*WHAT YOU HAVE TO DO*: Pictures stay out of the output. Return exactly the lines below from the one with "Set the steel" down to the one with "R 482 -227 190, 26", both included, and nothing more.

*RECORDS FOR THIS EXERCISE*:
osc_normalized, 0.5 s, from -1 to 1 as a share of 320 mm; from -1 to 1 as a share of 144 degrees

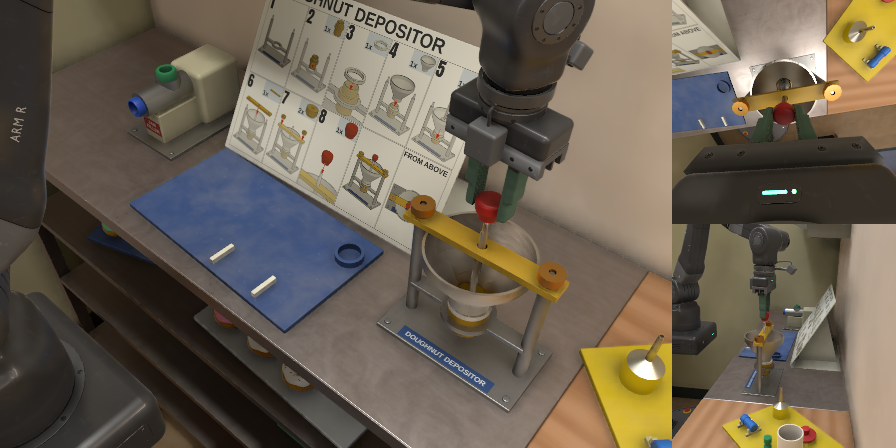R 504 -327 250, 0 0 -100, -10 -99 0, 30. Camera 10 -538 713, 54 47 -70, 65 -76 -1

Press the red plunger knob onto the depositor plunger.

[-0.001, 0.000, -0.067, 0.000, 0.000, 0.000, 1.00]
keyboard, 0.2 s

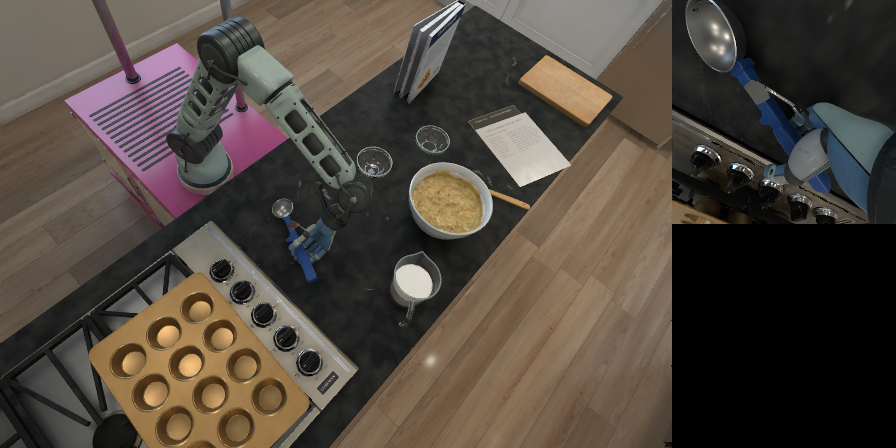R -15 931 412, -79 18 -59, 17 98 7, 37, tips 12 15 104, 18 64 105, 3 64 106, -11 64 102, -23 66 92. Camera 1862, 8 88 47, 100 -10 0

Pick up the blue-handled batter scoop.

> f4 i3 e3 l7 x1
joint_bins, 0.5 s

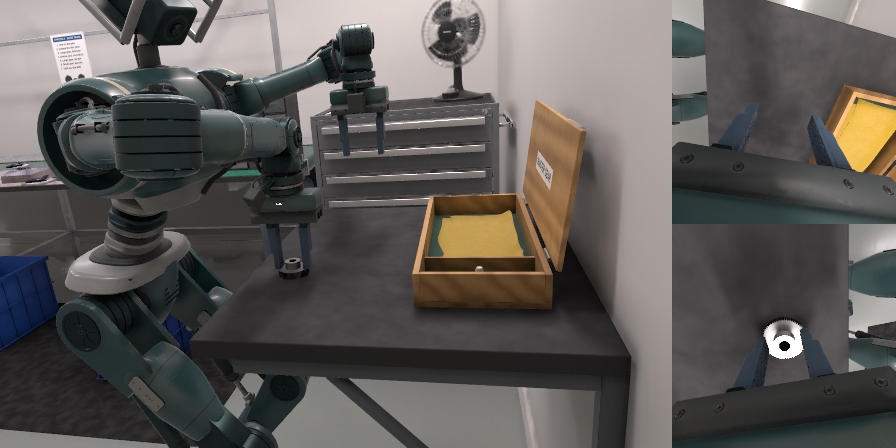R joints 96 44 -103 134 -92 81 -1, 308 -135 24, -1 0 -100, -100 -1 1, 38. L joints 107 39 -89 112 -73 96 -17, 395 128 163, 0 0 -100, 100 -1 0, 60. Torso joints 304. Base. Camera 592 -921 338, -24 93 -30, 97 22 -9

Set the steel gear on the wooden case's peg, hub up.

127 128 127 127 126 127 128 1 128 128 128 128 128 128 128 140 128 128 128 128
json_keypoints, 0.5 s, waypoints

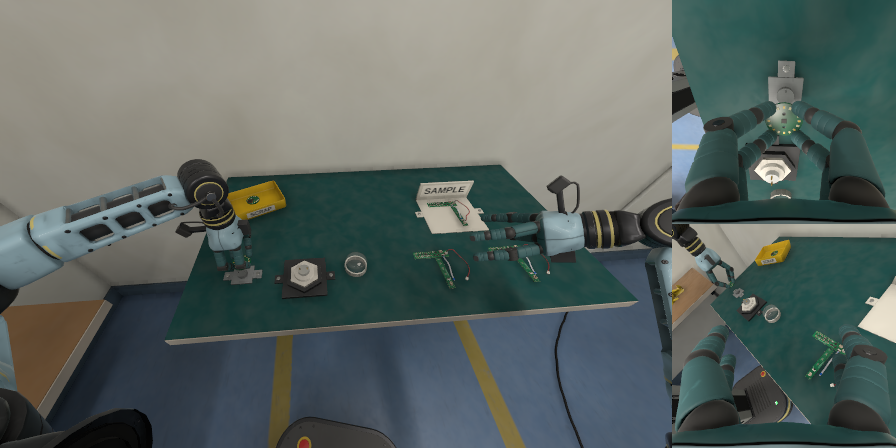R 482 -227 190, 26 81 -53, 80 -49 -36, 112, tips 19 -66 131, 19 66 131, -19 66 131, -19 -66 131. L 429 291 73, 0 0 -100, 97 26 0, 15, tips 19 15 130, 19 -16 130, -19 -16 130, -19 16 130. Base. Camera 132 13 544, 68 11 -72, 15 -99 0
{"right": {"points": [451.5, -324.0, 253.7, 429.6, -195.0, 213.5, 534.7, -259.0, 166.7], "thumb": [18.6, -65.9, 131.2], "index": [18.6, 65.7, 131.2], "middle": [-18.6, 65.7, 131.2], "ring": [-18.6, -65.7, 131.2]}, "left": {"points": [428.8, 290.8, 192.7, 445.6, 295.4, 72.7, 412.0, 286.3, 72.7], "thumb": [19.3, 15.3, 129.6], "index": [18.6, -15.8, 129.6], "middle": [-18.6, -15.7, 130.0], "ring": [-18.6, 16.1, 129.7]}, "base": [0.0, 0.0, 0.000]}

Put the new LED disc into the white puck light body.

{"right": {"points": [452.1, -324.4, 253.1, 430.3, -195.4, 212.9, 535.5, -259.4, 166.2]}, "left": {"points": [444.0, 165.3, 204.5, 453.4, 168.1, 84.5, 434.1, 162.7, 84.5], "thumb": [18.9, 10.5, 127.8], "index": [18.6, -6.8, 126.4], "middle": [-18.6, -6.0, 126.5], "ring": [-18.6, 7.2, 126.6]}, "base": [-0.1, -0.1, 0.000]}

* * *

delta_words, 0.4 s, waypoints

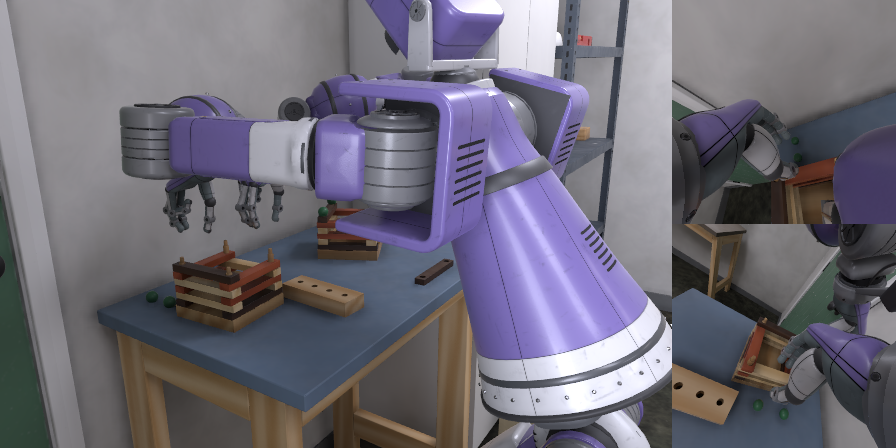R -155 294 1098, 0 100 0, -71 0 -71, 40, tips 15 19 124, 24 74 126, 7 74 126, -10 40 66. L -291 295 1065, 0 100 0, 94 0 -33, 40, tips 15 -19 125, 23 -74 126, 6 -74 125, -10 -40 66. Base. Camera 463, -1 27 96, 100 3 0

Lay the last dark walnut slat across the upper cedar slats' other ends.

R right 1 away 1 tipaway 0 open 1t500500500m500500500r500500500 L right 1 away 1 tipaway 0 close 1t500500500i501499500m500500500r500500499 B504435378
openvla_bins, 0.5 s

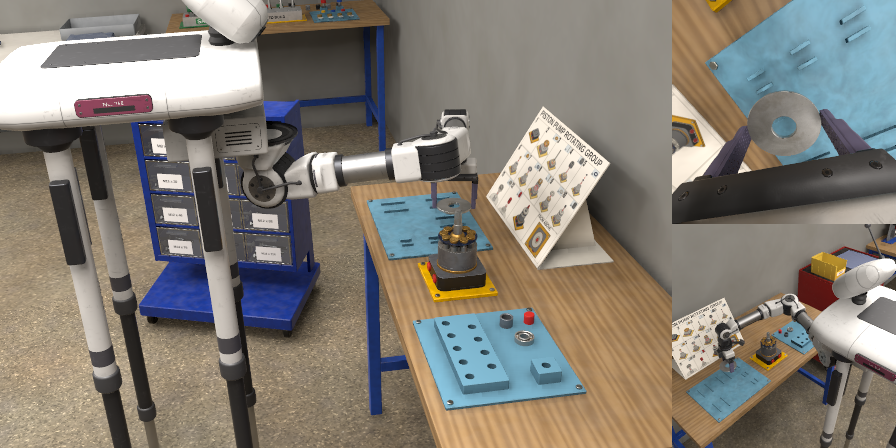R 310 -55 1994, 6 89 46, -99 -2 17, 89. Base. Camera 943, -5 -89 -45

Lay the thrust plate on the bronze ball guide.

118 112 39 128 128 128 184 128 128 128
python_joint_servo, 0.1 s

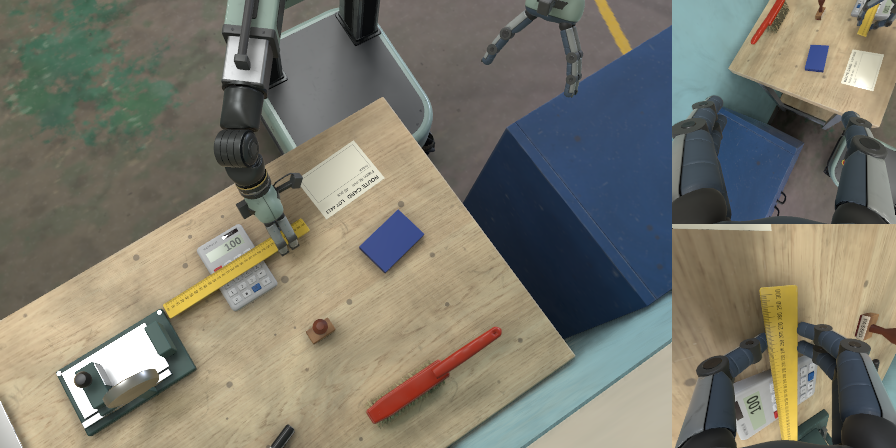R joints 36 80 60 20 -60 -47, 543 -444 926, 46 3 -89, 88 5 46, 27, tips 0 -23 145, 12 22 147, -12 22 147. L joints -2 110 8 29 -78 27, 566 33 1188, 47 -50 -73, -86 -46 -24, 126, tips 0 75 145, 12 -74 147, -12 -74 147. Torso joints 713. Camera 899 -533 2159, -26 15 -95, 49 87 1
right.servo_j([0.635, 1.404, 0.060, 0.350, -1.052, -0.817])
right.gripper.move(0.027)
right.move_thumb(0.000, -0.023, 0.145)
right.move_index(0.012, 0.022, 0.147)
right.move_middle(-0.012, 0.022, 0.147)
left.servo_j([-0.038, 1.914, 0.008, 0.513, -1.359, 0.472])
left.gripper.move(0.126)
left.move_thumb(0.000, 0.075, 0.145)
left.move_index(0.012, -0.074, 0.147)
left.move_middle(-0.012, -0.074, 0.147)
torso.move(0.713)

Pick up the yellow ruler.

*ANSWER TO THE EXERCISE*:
Set the steel gear on the wooden case's peg, hub up.

127 128 127 127 126 127 128 1 128 128 128 128 128 128 128 140 128 128 128 128
json_keypoints, 0.5 s, waypoints

R 482 -227 190, 26 81 -53, 80 -49 -36, 112, tips 19 -66 131, 19 66 131, -19 66 131, -19 -66 131. L 429 291 73, 0 0 -100, 97 26 0, 15, tips 19 15 130, 19 -16 130, -19 -16 130, -19 16 130. Base. Camera 132 13 544, 68 11 -72, 15 -99 0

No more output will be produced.